Is the world in the midst of a global space race?

Today’s space race is part cooperation - part competition.

This is the last in a five-part series on the business of space.

The United States has the world’s most developed private commercial space industry and the world’s largest government space budget. NASA is spending $2.5 billion on Curiosity, the Mars rover, which is climbing up the side of a mountain on Mars in the middle of an enormous asteroid crater in hopes of collecting information about how Mars was formed. Last week the agency had another major success: a test run of Orion, a rocket that NASA hopes will one day take astronauts into deep space.

But the U.S. isn’t the only one with bold missions. The European Space Agency spent over a billion dollars to land a spacecraft, Philae, on a speeding comet after traveling 4 billion miles over the last decade. Its aim is to collect information about the earliest days of the solar system. Even though NASA contributed some instruments for the mission, the director of the European Space Agency, Jean-Jacques Dordain, was clear: Score one for Europe. “We have the best expertise in the world, because we are the first to have done that, and that will stay forever,” he said.

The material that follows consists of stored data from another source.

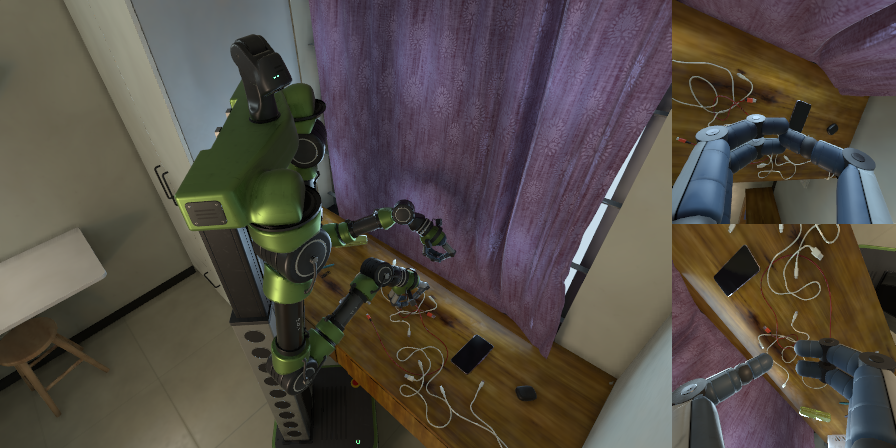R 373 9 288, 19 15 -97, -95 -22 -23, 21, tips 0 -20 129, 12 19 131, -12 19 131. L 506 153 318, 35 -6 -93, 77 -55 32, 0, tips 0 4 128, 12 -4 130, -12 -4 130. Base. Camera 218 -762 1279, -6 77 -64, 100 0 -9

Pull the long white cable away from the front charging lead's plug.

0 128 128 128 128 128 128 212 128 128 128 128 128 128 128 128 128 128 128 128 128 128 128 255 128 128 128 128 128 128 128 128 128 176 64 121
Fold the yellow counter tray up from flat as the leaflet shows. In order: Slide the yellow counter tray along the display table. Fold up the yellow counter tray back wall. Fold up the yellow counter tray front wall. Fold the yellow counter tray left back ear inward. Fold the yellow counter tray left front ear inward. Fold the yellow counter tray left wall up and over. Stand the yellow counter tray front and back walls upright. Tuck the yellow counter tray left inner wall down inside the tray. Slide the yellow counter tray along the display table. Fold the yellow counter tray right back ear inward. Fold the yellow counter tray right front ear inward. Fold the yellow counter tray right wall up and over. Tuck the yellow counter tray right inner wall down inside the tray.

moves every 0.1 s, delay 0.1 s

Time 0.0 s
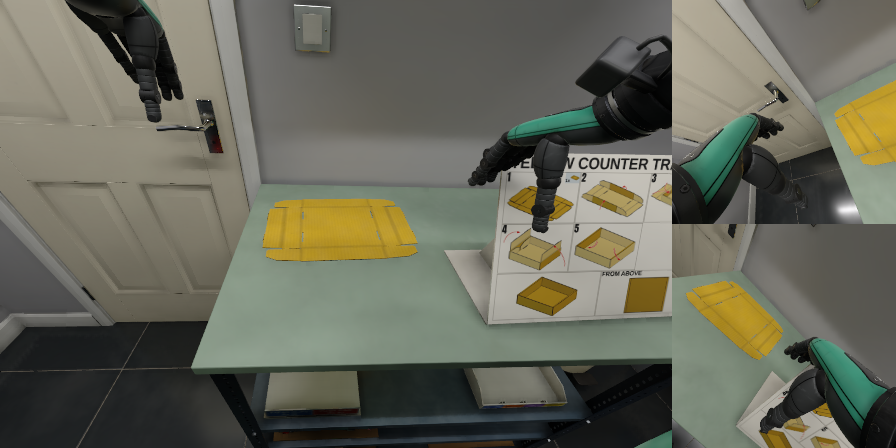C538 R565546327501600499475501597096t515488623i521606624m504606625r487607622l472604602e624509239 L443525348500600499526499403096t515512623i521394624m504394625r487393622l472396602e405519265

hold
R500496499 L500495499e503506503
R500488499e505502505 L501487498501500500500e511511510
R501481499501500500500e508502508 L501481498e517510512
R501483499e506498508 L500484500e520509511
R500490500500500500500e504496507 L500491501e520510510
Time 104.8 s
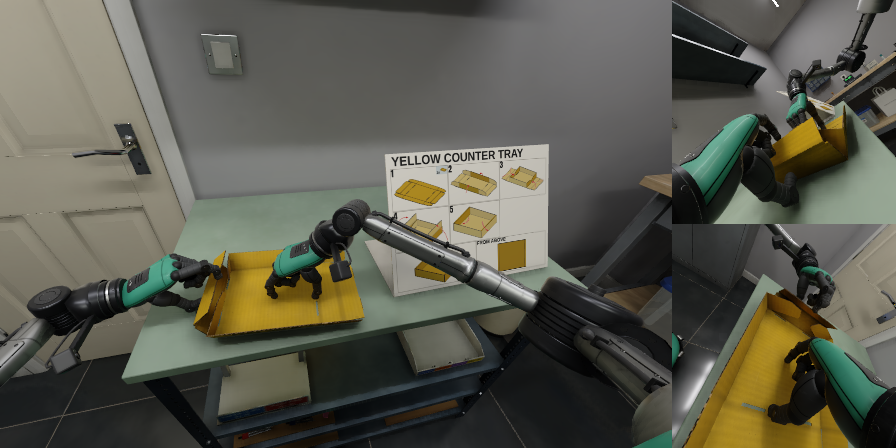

These days, space events are a social media bonanza, with millions of people around the world watching on live streaming video and tweeting up-to-the-minute details about missions — not so far off from the beginning of the first space race in 1957, when the world watched as the Soviet Union launched Sputnik into orbit and started the space race.

But there’s a big difference now. The race to space in the ’60s was fraught with political tensions and a massive competition over the might and technological prowess of superpowers. Not so anymore.

“Back in the early days of what we think of as the space race, you had the U.S. and the Soviet Union, and they were trying to accomplish specific milestones — who could put a man in space, who could land someone on the moon,” said Micah Walter-Range, director of research for the Space Foundation. “But now the competition is really more on an economic level — who can get the largest share of the global launch market, who can provide more satellite services across the globe to customers everywhere.”

People in the space industry call this “coopetition”— part cooperation, part competition.

“People are looking for ways to work together. Even when you have a mission that is being sent to another planet and maybe it’s technically a NASA mission, they’re still going to be working with universities around the world. They might supply the instruments aboard that spacecraft, and agencies around the world as well,” he said.

“If you look at the International Space Station, this is an example of multiple countries coming together from across the globe to work on a collaborative project,” said Alex MacDonald, a space economist at NASA. “It’s the most complex engineering feat ever attained, requiring the labor and efforts of multiple nations.”

“A country like China is very strategic about how it uses its space program. And in their case, it’s not so much about exploration as it is about providing services”

Micah Walter-Range

Research Director, Space Foundation

But space isn’t immune to politics. As a result of tensions over Ukraine, the United States announced it was suspending all joint rocket and space programs with Russia except for the International Space Station.

NASA still relies on Russia to send American astronauts to the station on Soyuz spacecraft, paying about $70 million per seat.

China is working on building its own space station and has its sights set on landing on the moon to collect lunar samples. But China uses its space program as no other country in the world does: for soft power.

“A country like China is very strategic about how it uses its space program. And in their case, it’s not so much about exploration as it is about providing services,” said Walter-Range. “And so the Chinese have worked very closely with Nigeria, with Venezuela and with other countries that have a lot of natural resources that can then be used in the Chinese economy. So they use their space program and providing satellites and providing training for the people in those countries on how to use the satellites. That’s one of their ways of gaining some diplomatic power and forging new relationships that can then be used in other areas outside the space industry to fuel the Chinese economy.”

India launched a Mars orbiter in 2013 on its first try and on a shoestring budget of $75 million, a fraction of NASA’s Mars orbiter mission, which cost $671 million. But Walter-Range said there aren’t many similarities between the missions.

”Really, they’re similar in time frame, not necessarily capabilities,” he said. “Just to give you an example, the entire instrument payload aboard the Indian spacecraft weighed about the same as one of the instruments aboard NASA’s spacecraft, and I think that was one out of eight.”